Meloni is importing into Italy the cult of meritocracy which in the U.S. is at the root of the worrisome social differences eroding that nation, as American political philosopher Michael J Sandel explains in his book The Tyranny of Merit: What's Become of the Common Good?
Giorgia Meloni's ideological bluff, therefore, consists of the exploitation of nationalistic sentiments to cement values – merit instead of inclusion, competition instead of solidarity, individual freedoms against common good – that do not fit alongside Italy’s cultural background, but mirror "individualistic" America, on which global neoliberalism is based.
The sad reality is that, despite the mandate of the voters eager to free themselves from the impositions of the global system, Italy continues on its path that started with the privatisation of public assets 30 years ago — a process of Americanisation that has gone far beyond entertainment and consumer’s taste, concerning, now, politics, economics and social well-being.
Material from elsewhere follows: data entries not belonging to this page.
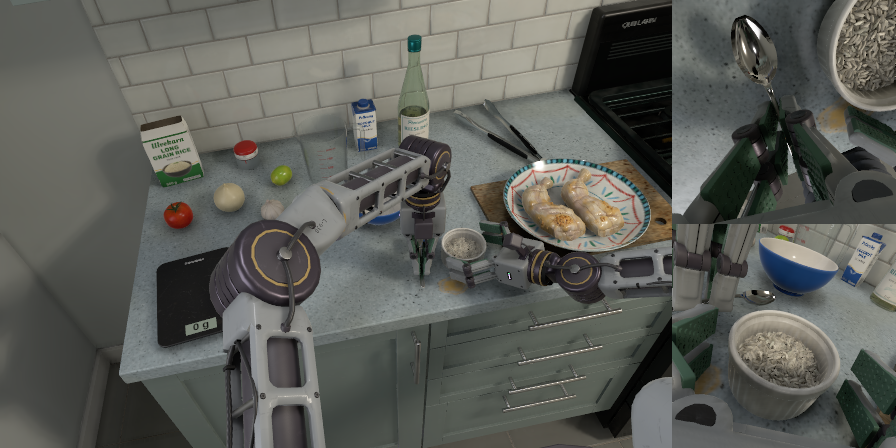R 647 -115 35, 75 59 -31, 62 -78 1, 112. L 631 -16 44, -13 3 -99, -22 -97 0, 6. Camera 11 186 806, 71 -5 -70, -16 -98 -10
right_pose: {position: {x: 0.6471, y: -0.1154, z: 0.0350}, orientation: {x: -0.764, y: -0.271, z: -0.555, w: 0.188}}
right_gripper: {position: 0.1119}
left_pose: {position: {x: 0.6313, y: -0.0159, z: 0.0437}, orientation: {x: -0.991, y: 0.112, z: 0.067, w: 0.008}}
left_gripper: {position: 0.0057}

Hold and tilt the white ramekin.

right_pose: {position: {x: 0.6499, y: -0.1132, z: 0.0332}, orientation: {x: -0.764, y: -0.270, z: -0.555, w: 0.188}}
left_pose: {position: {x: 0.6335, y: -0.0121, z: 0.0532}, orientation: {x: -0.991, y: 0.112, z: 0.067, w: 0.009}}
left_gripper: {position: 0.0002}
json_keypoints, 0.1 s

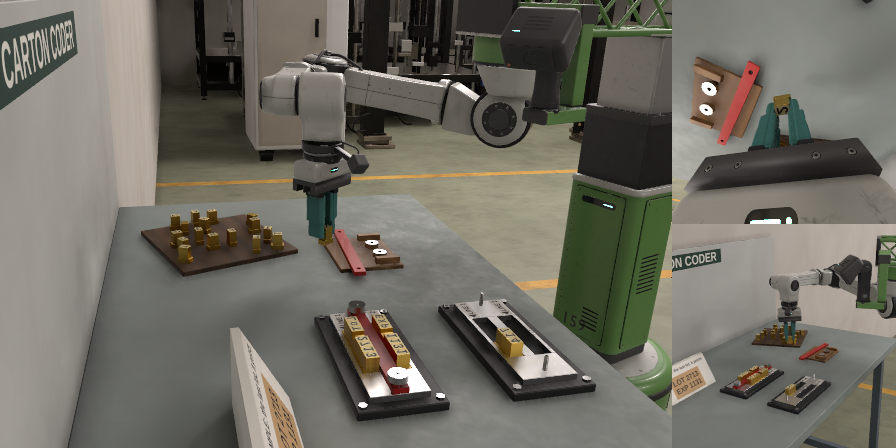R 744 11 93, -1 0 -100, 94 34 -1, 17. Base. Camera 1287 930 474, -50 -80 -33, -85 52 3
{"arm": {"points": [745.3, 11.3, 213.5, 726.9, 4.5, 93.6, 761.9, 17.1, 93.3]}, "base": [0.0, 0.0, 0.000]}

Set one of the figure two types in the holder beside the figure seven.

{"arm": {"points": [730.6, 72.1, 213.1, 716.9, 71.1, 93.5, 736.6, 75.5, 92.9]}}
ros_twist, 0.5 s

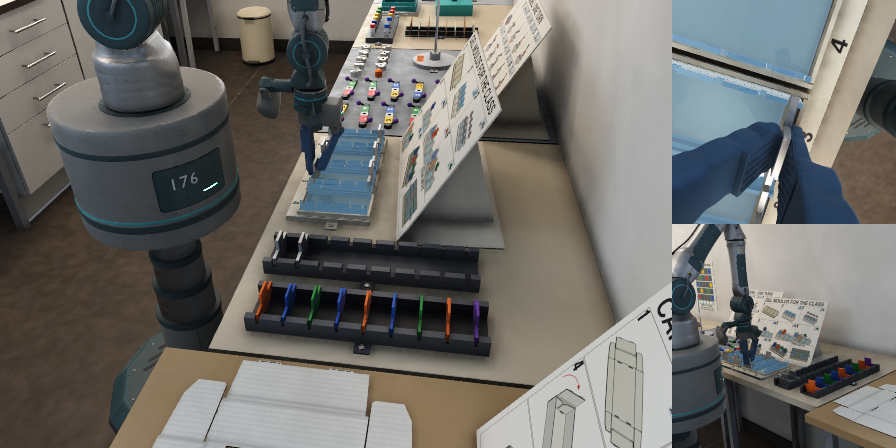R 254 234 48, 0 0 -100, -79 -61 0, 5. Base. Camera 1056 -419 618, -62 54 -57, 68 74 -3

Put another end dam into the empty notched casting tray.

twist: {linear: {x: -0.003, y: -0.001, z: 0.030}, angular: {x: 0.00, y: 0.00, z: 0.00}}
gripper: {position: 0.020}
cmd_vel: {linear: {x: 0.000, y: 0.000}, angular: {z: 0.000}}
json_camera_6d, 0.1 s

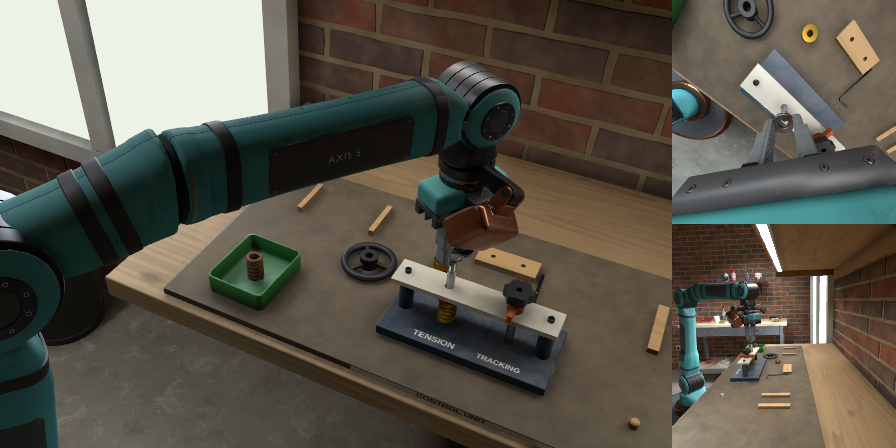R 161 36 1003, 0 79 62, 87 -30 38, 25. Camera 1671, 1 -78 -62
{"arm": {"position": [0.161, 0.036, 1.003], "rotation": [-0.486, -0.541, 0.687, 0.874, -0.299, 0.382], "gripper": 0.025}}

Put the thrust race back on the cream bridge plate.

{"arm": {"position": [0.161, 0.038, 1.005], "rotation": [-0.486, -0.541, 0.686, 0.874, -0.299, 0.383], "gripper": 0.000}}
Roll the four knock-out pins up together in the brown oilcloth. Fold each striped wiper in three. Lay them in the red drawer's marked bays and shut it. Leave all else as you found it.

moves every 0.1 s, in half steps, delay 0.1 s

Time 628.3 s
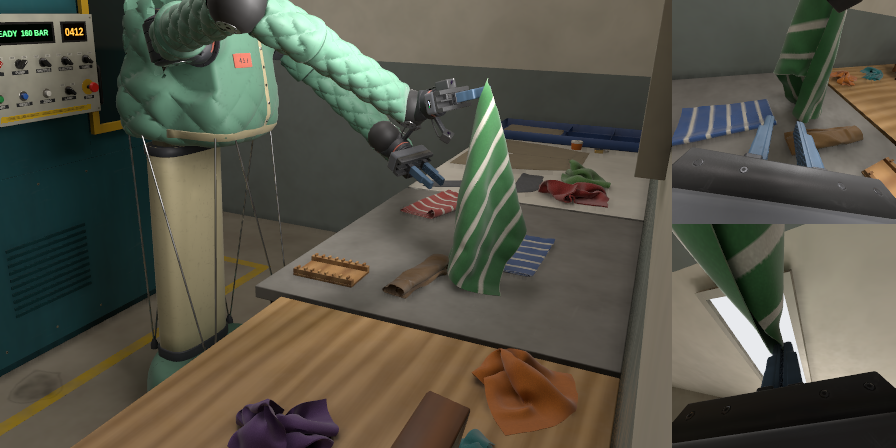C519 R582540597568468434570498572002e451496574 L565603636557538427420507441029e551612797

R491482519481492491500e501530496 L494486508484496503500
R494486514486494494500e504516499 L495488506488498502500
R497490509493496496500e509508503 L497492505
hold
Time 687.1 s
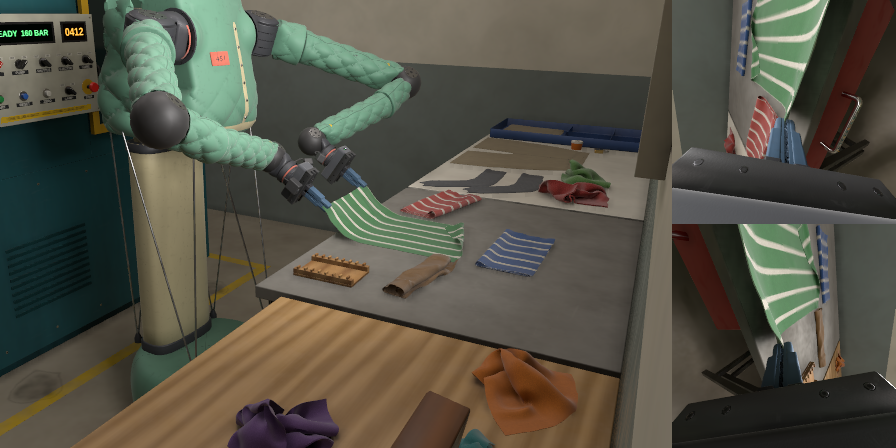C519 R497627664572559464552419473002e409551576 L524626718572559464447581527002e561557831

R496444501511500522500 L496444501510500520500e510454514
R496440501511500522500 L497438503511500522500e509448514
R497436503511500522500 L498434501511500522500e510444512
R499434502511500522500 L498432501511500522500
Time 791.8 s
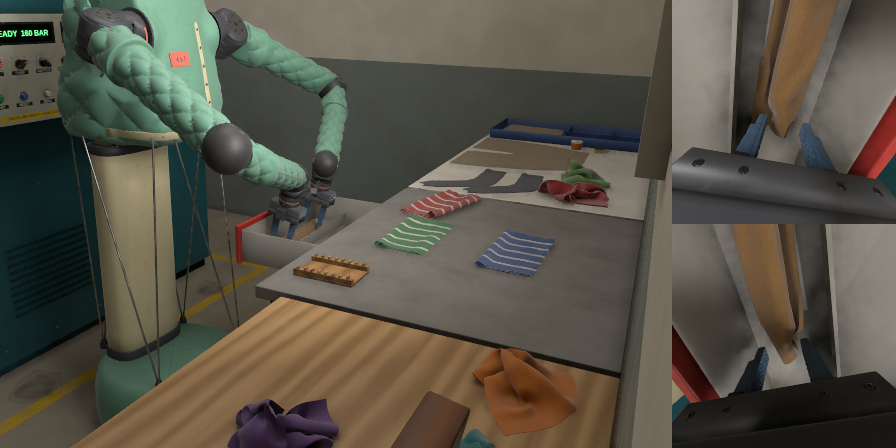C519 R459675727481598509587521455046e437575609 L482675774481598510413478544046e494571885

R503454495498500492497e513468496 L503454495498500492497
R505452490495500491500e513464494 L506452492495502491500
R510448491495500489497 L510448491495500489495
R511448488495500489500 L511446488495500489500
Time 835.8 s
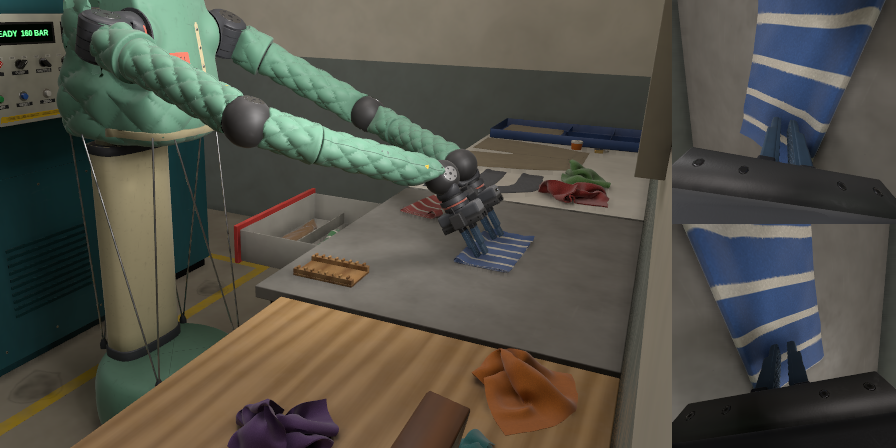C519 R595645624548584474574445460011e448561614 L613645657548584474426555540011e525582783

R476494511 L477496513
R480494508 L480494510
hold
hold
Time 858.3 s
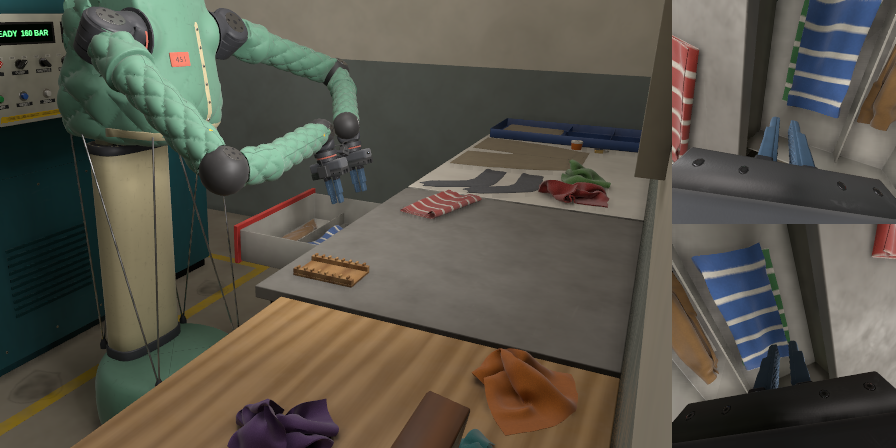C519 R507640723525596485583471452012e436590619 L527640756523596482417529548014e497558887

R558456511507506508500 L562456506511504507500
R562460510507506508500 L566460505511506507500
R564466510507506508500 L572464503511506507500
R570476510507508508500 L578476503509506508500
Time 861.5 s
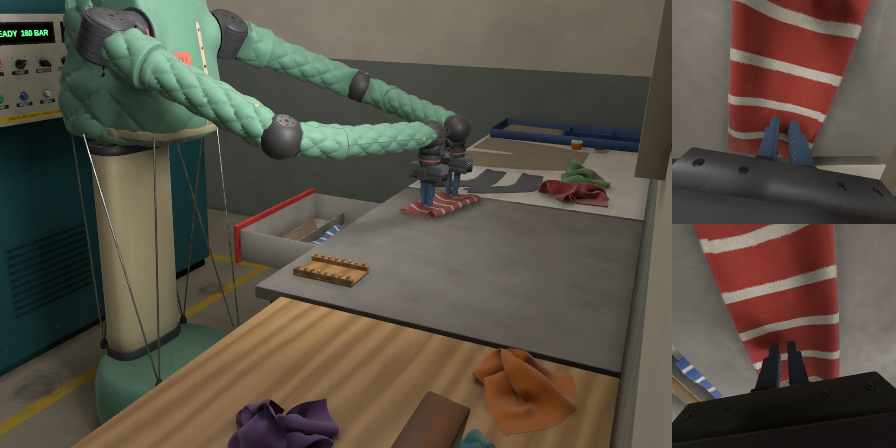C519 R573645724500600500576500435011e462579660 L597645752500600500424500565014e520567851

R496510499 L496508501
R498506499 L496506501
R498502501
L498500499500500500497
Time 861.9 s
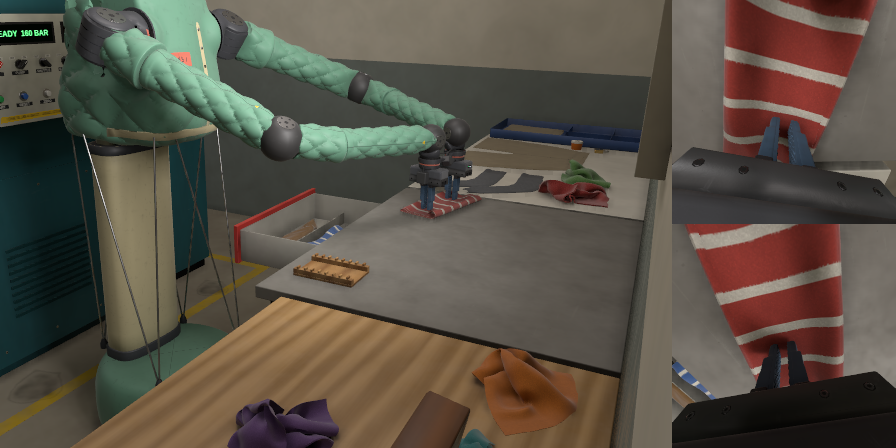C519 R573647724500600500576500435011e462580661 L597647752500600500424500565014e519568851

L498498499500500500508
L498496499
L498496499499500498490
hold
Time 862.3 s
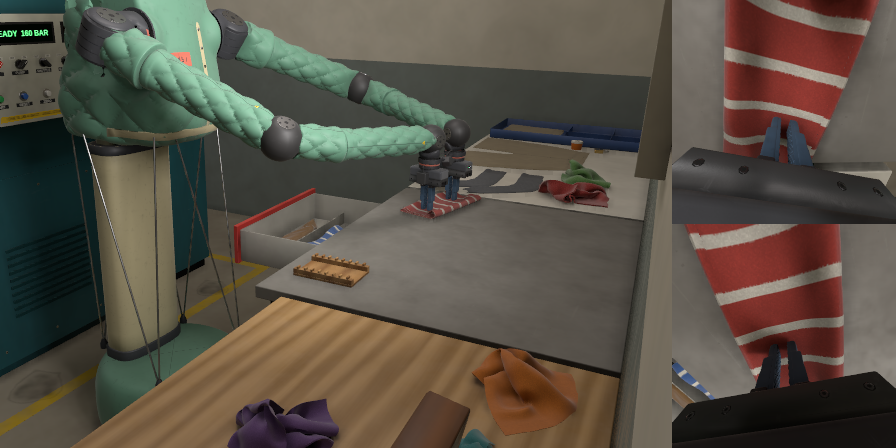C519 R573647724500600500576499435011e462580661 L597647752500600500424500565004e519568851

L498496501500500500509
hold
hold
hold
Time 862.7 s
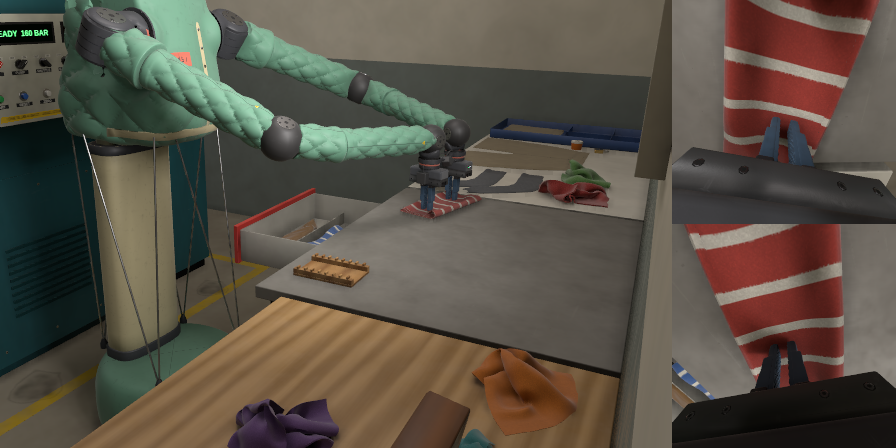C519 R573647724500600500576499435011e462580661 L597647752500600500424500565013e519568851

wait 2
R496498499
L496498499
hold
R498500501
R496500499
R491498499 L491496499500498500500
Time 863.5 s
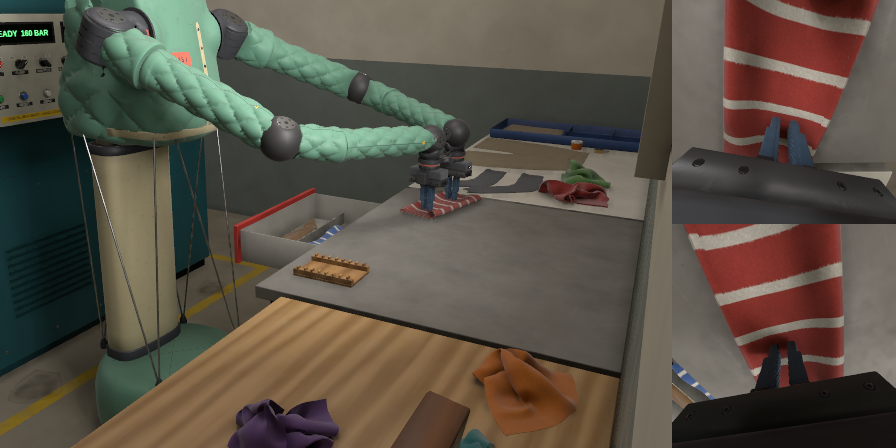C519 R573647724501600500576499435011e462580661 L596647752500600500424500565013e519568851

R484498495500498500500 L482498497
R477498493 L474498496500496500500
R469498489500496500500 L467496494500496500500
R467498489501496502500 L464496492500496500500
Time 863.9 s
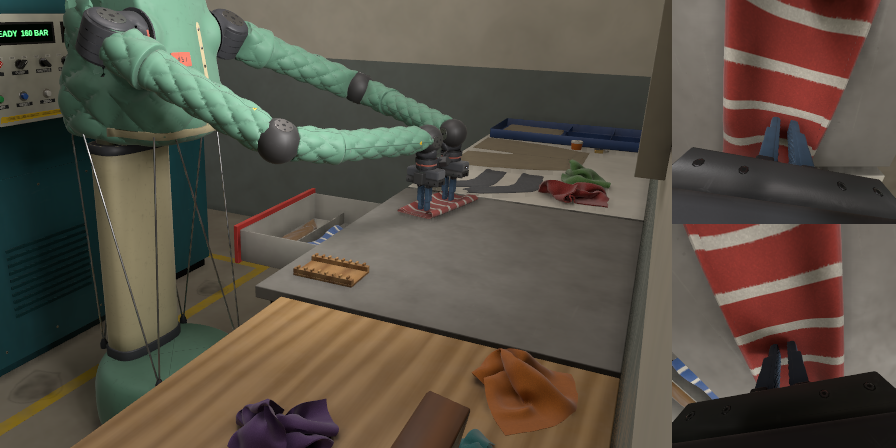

Italy's new Government proves that neoliberalism and illiberal tendencies go hand in hand. The threat to democracy in Italy, as feared by the media, is not coming from a fascist past but it is very much the product of Italy's neoliberal present.
A threat that makes Italy no different from all other western democracies. The erosion of social cohesion and the ever-growing inequality justified in the name of an exasperated race to profit and economic growth are the negation of democratic living.
As long as economies with material calculations and money-making concerns continue to preside over our thinking and our daily life, such countries face a threat to their democracy, whether governed by screaming illiberal demagogues or smiling liberal moderates.
It is time to see neoliberalism as our own current-day regime, embraced by both Left and Right, without needing to evoke ghosts from the past.
Adriano Tedde is a researcher in American studies with a background in political science and cultural studies. He is currently working on a project on neoliberalism and culture.